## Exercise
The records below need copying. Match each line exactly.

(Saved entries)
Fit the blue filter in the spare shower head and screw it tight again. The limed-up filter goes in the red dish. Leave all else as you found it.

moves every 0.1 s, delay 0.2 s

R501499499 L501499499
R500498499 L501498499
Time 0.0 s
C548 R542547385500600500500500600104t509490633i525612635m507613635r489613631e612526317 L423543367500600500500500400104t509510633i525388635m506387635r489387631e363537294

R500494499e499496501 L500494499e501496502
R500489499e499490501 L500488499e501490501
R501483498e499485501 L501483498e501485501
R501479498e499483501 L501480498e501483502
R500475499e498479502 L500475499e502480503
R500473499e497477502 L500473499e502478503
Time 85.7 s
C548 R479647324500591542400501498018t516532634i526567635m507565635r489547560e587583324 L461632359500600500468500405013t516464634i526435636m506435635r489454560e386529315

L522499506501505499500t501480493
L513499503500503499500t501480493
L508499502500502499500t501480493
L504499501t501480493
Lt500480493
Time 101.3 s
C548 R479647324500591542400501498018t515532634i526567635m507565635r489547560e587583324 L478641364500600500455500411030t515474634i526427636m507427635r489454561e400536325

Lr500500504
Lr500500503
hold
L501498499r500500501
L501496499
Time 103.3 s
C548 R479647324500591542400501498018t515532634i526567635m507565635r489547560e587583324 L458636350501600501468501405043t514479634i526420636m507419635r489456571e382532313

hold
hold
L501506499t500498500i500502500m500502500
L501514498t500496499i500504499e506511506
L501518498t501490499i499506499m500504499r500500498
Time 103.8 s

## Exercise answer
Fit the blue filter in the spare shower head and screw it tight again. The limed-up filter goes in the red dish. Leave all else as you found it.

moves every 0.1 s, delay 0.2 s

R501499499 L501499499
R500498499 L501498499
Time 0.0 s
C548 R542547385500600500500500600104t509490633i525612635m507613635r489613631e612526317 L423543367500600500500500400104t509510633i525388635m506387635r489387631e363537294

R500494499e499496501 L500494499e501496502
R500489499e499490501 L500488499e501490501
R501483498e499485501 L501483498e501485501
R501479498e499483501 L501480498e501483502
R500475499e498479502 L500475499e502480503
R500473499e497477502 L500473499e502478503
Time 85.7 s
C548 R479647324500591542400501498018t516532634i526567635m507565635r489547560e587583324 L461632359500600500468500405013t516464634i526435636m506435635r489454560e386529315

L522499506501505499500t501480493
L513499503500503499500t501480493
L508499502500502499500t501480493
L504499501t501480493
Lt500480493
Time 101.3 s
C548 R479647324500591542400501498018t515532634i526567635m507565635r489547560e587583324 L478641364500600500455500411030t515474634i526427636m507427635r489454561e400536325

Lr500500504
Lr500500503
hold
L501498499r500500501
L501496499
Time 103.3 s
C548 R479647324500591542400501498018t515532634i526567635m507565635r489547560e587583324 L458636350501600501468501405043t514479634i526420636m507419635r489456571e382532313

hold
hold
L501506499t500498500i500502500m500502500
L501514498t500496499i500504499e506511506
L501518498t501490499i499506499m500504499r500500498
Time 103.8 s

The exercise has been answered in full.